There show producers and StarLine employees had precious little time to fill a bus with unwitting tourists who seemed both fun and sane. The ruse was to offer them a free tour for a “promotional video” that StarLine was producing.
Some of the riders had just hopped off another tour bus but were up for another ride. Others, like Coe and his fiancee, Vickie Vines, just happened to be strolling along the boulevard when they were enlisted.
To say that “Gary from Chicago” — who lived in that city from 1969 to 1992, when he relocated to the West Coast — was in a good mood that afternoon would be an understatement. He had only been a free man for 72 scant hours when he was approached, after having served 20 years at Corcoran State, a men’s prison in Corcoran, Calif.
His crime? He stole three perfume sets, valued at $279, from a Robinsons-May department store in Redondo Beach on New Year’s Eve 1996. But because he had a prior record — attempted rape at age 18 in 1978, unarmed robbery in 1982, and a burglary in 1992 — he fell prey to California’s three-strikes law, which meant he got a life sentence for the perfume theft.

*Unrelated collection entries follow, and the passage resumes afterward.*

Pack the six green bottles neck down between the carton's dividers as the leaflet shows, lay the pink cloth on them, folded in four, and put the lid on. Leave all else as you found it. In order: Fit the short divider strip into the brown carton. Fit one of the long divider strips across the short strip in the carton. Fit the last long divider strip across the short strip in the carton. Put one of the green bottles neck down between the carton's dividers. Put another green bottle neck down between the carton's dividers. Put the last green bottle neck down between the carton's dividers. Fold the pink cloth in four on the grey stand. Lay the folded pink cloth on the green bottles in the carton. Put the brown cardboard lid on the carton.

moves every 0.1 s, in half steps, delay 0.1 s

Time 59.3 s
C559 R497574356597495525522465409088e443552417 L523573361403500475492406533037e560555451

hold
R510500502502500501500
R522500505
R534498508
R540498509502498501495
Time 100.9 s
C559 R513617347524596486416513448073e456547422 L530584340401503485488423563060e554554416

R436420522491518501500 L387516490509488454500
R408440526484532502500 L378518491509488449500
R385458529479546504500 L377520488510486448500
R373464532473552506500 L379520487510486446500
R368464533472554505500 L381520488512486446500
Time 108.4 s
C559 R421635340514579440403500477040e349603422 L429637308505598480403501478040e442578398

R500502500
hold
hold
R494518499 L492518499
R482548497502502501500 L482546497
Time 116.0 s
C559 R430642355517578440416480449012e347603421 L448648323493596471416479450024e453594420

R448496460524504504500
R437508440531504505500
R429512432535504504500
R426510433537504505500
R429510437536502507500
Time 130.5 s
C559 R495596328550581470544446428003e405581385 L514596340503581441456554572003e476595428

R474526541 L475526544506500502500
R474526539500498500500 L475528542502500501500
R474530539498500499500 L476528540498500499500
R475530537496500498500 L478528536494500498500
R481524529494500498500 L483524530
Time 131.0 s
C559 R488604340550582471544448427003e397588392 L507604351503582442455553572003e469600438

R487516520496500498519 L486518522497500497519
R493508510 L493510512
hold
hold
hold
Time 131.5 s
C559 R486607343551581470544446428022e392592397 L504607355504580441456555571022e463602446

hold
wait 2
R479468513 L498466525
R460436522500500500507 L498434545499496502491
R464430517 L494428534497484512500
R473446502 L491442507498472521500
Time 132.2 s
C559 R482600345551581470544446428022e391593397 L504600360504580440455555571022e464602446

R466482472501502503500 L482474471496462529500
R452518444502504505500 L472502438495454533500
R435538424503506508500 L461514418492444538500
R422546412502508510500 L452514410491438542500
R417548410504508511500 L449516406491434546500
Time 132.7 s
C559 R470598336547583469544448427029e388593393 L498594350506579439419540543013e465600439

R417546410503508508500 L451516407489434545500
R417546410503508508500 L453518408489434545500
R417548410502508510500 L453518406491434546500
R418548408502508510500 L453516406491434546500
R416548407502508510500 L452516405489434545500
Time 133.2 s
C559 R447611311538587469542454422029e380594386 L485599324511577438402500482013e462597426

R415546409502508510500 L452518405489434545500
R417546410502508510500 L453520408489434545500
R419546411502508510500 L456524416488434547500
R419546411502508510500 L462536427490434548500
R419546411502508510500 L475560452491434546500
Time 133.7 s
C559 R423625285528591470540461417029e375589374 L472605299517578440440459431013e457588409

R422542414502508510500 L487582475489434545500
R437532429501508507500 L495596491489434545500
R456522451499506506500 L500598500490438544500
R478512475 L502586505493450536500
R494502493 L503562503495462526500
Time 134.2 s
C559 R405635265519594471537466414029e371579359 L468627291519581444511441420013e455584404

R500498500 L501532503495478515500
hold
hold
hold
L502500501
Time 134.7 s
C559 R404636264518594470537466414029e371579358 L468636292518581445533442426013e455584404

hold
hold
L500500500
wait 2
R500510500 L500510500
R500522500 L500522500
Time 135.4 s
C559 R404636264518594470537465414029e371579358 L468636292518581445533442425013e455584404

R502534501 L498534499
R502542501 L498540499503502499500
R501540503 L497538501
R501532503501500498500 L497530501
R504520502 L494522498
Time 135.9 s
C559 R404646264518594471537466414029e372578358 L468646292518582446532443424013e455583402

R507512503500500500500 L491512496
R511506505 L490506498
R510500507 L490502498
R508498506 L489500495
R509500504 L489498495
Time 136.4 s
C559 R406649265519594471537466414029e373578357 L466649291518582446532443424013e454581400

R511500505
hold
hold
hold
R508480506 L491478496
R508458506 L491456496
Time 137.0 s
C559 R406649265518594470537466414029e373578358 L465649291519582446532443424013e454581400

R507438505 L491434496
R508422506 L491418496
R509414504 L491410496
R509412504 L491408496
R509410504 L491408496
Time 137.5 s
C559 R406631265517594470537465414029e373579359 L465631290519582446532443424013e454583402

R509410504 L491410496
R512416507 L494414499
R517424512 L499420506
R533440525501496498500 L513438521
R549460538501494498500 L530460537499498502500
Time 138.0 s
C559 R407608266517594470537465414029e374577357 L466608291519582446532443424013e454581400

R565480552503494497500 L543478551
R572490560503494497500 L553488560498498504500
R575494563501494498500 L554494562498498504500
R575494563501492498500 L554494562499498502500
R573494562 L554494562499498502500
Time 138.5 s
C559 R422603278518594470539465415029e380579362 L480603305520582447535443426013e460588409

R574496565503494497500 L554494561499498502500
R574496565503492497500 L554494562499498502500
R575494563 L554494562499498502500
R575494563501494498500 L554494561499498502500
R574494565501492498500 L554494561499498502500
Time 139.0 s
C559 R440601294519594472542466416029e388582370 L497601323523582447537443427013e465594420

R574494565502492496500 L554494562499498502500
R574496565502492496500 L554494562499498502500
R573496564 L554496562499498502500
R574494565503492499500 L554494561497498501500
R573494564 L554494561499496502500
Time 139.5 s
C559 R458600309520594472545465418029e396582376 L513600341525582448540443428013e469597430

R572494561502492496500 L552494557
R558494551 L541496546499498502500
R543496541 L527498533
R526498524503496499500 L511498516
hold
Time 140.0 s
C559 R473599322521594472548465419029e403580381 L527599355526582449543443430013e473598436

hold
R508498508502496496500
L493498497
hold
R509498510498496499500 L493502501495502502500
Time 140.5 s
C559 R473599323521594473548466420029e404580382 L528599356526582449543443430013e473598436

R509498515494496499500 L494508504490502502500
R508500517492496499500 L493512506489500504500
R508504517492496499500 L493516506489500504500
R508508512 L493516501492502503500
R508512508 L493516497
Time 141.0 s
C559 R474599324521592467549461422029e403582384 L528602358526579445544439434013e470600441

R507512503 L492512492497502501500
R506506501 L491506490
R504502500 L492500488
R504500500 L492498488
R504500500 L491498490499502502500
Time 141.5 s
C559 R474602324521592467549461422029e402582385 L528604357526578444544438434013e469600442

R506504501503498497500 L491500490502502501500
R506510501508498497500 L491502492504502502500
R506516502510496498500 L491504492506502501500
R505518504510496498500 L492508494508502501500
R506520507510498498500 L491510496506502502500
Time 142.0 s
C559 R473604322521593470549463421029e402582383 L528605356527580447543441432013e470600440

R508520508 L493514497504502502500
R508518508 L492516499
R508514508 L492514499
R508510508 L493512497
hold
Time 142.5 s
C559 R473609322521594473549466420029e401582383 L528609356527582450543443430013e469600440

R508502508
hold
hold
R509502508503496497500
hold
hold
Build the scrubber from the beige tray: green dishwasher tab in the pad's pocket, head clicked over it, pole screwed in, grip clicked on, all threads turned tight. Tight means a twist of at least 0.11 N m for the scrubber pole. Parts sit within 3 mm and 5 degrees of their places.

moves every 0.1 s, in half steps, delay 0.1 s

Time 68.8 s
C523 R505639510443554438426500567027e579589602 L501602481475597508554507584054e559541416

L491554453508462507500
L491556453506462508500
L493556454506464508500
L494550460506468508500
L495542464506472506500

But a 2012 ballot measure in California, Prop 36, changed the law so that nonviolent offenders could petition for release, which Coe did. The L.A. public defender assigned to the case, Karen Nash, said he was a perfect candidate.
“Gary had a really positive — what’s called ‘programming’ — in prison, where he did a lot of rehabilitative work and attended counseling and kept a job and went to school,” Nash says. “He didn’t get in trouble very often. A few little violations — nothing very serious. So the judge determined he wasn’t a danger, so he was released.”
Vines, whom Coe had met while in prison, greeted him upon his release on Friday, Feb. 24, and the two had been savoring his freedom all weekend. “They were just out sightseeing,” says Nash. “Gary asked, ‘How much does it cost?’ They said, ‘No, we’ll give you the tickets.’ It’s this amazing, really happy story.'”
With the bus full, producers then circulated releases for the passengers to sign. Because it was allegedly being filmed for a promotional video, they suspected nothing. Two large security guards, hired by the Academy Awards, kept a watchful eye on the group.
Then the bus started on its way, taking the passengers on an hour-long tour of Hollywood and West Hollywood. From Vine it made its way to Sunset Boulevard, then carried them along to the Sunset Strip, then down to Doheny Drive in Beverly Hills, then back along Santa Monica Boulevard to La Brea Avenue and back up to Hollywood Boulevard again.
Still suspecting nothing, the group was told to disembark at the Hollywood & Highland Center. They spent roughly 20 minutes inside the StarLine ticketing office, where they were closely observed by producers and security “to see that nobody was going to react possibly in an odd way, if you see what I mean,” Farhadi says.
Told they were going to tour an exhibit of vintage Oscars gowns, they were then corralled and moved toward the Dolby Theatre. The rest unfolded live in front of a U.S. audience of 33 million.
Coe, who spent much of his time videotaping the surreal experience with a smartphone and at one point was mock-wed to Vines by Denzel Washington, just proved a natural when it came to snatching the spotlight.
“The shock on his face was most visible to everybody — to the whole world, really,” Farhadi says. “He was open-mouth most of the time.”